Suggested ideas to consider:
• Proportion of students at Cañada College who can raise one eyebrow without raising the other eyebrow.
• Mean age of cars driven by (statistics) students and/or mean age of cars driven by faculty.
• Proportion of students at Cañada College who can correctly identify the President, the Vice President, and the Secretary of State.
• Proportion of students at Cañada College who are over the age of 18 and are registered to vote.
• Mean age of evening class student at Cañada College
. • Proportion of student cars that are (white).
• Mean number of hours that students work at Cañada College each week.
• Mean age of books (based on copyright dates) from the library.
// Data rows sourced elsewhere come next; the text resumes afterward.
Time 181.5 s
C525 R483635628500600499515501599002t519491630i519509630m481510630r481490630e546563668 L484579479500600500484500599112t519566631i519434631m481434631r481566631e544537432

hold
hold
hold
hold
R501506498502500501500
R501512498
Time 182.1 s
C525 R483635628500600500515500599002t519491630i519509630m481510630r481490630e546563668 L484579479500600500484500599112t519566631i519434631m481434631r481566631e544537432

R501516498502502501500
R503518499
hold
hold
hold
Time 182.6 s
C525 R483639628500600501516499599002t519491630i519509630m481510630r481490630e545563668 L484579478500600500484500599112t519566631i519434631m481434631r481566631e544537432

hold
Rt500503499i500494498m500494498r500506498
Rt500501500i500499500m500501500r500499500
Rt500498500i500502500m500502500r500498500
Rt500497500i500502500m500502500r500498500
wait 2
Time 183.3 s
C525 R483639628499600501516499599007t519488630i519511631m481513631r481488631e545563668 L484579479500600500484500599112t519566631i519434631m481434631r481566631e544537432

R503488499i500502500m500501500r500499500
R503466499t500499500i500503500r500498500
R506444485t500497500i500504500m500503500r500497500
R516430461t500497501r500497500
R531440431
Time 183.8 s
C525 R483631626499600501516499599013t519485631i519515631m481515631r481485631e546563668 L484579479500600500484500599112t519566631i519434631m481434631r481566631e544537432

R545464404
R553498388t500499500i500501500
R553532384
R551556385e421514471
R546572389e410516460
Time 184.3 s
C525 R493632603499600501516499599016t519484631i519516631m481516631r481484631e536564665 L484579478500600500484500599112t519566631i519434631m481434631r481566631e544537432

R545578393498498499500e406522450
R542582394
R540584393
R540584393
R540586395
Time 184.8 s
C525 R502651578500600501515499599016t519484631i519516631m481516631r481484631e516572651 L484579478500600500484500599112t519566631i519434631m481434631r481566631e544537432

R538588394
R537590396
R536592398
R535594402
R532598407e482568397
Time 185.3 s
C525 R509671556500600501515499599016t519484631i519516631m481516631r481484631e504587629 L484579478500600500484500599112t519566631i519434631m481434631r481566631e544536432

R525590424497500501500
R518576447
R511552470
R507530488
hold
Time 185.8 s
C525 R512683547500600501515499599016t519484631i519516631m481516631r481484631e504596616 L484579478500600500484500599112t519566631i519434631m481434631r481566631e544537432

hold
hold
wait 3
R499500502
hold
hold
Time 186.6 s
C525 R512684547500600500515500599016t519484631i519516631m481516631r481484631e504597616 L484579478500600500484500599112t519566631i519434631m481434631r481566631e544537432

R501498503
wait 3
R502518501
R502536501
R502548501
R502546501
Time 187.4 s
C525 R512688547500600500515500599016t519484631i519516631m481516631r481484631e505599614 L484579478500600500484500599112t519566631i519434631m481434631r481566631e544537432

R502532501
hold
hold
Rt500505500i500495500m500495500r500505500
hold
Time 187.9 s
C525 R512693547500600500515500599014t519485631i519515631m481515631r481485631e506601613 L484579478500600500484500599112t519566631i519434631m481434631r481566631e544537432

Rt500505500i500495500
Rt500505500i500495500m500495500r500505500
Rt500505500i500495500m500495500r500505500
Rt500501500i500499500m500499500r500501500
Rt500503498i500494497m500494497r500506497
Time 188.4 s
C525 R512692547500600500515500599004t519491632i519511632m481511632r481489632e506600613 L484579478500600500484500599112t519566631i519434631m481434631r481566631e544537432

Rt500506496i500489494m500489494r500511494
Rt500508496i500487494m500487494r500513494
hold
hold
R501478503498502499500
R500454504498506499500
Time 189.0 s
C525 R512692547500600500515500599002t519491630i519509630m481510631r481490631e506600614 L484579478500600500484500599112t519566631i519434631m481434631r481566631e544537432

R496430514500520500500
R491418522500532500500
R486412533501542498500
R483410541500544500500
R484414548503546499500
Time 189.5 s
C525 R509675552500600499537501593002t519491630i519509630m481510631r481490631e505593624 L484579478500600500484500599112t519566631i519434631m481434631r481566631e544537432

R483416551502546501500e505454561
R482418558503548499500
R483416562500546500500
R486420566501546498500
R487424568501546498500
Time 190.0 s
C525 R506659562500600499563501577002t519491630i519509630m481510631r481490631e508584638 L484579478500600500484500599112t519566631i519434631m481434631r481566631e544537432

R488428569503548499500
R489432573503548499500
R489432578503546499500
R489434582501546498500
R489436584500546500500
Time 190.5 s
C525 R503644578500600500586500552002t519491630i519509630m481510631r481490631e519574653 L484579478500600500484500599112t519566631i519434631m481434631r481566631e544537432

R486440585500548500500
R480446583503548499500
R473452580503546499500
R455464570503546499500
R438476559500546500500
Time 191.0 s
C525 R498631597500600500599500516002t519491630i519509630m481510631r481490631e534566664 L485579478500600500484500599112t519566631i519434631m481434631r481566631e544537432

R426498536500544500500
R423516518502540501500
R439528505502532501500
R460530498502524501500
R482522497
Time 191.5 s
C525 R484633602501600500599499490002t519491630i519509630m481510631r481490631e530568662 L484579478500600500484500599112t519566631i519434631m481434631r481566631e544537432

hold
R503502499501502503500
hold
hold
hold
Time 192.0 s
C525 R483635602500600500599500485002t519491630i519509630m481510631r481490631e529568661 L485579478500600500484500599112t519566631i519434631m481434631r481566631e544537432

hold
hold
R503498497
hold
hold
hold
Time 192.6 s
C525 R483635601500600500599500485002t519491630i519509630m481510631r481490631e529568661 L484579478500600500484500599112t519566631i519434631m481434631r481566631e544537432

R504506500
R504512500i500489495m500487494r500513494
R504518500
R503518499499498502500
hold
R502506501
• Proportion of books that are over years from the library.
• Proportion of pages of a sample of different issues that contain advertising
GRADING RUBRIC: Total Score (50) 1. Collect sample data. (5 points) 2. Solutions to the questions (40 points Total) - Summary of data (5) - Compute margin of error correctly (5) - Compute confidence interval correctly (10) - Perform the hypothesis test correctly (15) - Interpret the result of the test correctly (5) 3. Reflection. (5 points)
Explore your own Data Set.
1.Select a research question from the given list, or make up your own question
. Write down the question selected
. 2. Decide whether you would use the point estimate for population mean or population proportion.
Describe the population you are targeting.
3. Collect the data. Collect a minimum of 31 sample data. Proper data collection methods (i.e. randomization) should be used if possible. If proper methods cannot be used, then this must be acknowledged and the reasoning for using the less than proper methods explained. Describe how you obtain your data in 3-5 sentences.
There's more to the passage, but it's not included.